Hollywood Nocturnes

Big paydirt.

2281 South Mariposa was a Mickey Cohen hideout, an armed fortress where the Mick’s triggers holed up during their many skirmishes with the Jack Dragna gang. It was steel-reinforced concrete; shitloads of canned goods in the bomb shelter/basement; racks of Tommys and pump shotguns behind fake walls covered by cheesecake pics. Only Mickey’s boys knew about the place–making it conclusive proof that Morris Hornbeck was connected to Gretchen Rae Shoftel. I drove to Jefferson and Mariposa–quicksville.

It was a block of wood frame houses, small, neatly tended, mostly owned by Japs sprung from the relocation camps, anxious to stick together and assert their independence in new territory. 2281 was as innocuous and sanitary as any pad on the block: Mickey had the best Jap gardener in the area. No cars were in the driveway; the cars parked curbside looked harmless enough, and the nearest local taking the sun was a guy sitting on a porch swing four houses down. I walked up to the front door, punched in a window, reached around to the latch and let myself in.

The living room–furnished by Mickey’s wife, Lavonne, with sofas and chairs from the Hadassah thrift shop–was tidy and totally silent. I was half expecting a killer hound to pounce on me before I snapped that Lavonne had forbid the Mick to get a dog because it might whiz on the carpeting. Then I caught the smell.

Decomposition hits you in the tear ducts and gut about simultaneously. I tied my handkerchief over my mouth and nose, grabbed a lamp for a weapon, and walked toward the stink. It was in the right front bedroom, and it was a doozie.

There were two stiffs–a dead man on the floor and another on the bed. The floor man was lying face down, with a white nightgown still pinned with a Bullocks price tag knotted around his neck. Congealed beef stew covered his face, the flesh cracked and red from scalding. A saucepan was upended a few feet away, holding the caked remains of the goo. Somebody was cooking when the altercation came down.

I laid down the lamp and gave the floor stiff a detailed eyeing. He was fortyish, blond and fat; whoever killed him had tried to burn off his fingerprints–the tips on both hands were scorched black, which meant that the killer was an amateur: the only way to eliminate prints is to do some chopping. A hot plate was tossed in a corner near the bed; I checked it out and saw seared skin stuck to the coils. The bed stiff was right there, so I took a deep breath, tightened my mask and examined him. He was an old guy, skinny, dressed in clothes too heavy for winter LA. There was not one mark of any kind on him; his singed-fingered hands had been folded neatly on his chest, rest in peace, like a mortician had done the job. I checked his coat and trouser pockets– goose egg–and gave him a few probes for broken bones. Double gooser. Just then a maggot crawled out of his gaping mouth, doing a spastic little Lindy Hop on the tip of his tongue.

I walked back into the living room, picked up the phone and called a man who owes me a big, big favor pertaining to his wife’s association with a Negro nun and a junior congressman from Whittier. The man is a crime-scene technician with the Sheriff’s Department; a med school dropout adept at spotchecking cadavers and guessing causes of death. He promised to be at 2281 South Mariposa within the hour in an unmarked car–ten minutes of forensic expertise in exchange for my erasure of his debt.

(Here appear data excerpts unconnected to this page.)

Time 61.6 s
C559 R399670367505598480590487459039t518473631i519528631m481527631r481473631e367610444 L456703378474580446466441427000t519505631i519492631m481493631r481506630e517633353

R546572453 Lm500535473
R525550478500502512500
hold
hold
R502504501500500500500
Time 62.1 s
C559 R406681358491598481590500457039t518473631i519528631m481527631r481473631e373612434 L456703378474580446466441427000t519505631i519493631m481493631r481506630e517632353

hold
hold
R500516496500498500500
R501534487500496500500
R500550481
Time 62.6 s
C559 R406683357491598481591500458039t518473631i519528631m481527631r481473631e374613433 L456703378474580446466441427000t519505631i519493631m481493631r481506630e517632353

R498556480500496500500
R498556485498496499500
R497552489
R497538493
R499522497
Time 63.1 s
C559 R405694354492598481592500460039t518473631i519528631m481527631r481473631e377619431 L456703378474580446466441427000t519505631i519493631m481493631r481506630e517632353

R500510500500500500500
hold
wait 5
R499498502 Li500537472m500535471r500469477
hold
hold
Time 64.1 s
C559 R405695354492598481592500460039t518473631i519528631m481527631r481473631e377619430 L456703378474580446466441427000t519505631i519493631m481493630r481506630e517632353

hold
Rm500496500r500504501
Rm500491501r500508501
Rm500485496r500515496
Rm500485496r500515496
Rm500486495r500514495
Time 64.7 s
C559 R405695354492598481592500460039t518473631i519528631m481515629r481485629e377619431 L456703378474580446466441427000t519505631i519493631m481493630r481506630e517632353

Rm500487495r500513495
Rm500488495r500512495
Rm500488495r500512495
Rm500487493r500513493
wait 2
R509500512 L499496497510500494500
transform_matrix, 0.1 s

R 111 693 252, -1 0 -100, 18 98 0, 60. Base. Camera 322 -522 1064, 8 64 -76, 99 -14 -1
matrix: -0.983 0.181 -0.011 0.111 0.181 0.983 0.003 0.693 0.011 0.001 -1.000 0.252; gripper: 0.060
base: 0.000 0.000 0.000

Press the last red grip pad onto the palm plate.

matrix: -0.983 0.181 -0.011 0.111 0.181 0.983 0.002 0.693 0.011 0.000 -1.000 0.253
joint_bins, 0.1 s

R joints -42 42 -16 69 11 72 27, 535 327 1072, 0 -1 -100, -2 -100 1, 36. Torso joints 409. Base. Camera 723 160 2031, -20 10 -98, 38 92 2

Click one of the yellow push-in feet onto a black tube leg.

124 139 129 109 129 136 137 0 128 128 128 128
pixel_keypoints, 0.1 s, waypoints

I went back to the bedroom, carrying a pot of Lavonne Cohen’s geraniums to help kill the stink. The floor stiff’s pockets had been picked clean; the bed stiff had no bruises on his head, and there were now two maggots doing a Tango across his nose. Morris Hornbeck, a pro, probably packed a silencered heater like most Mickey muscle–he looked too scrawny to be a hand-tohand killer. I was starting to make Gretchen Rae Shoftel for the snuffs–and I was starting to like her.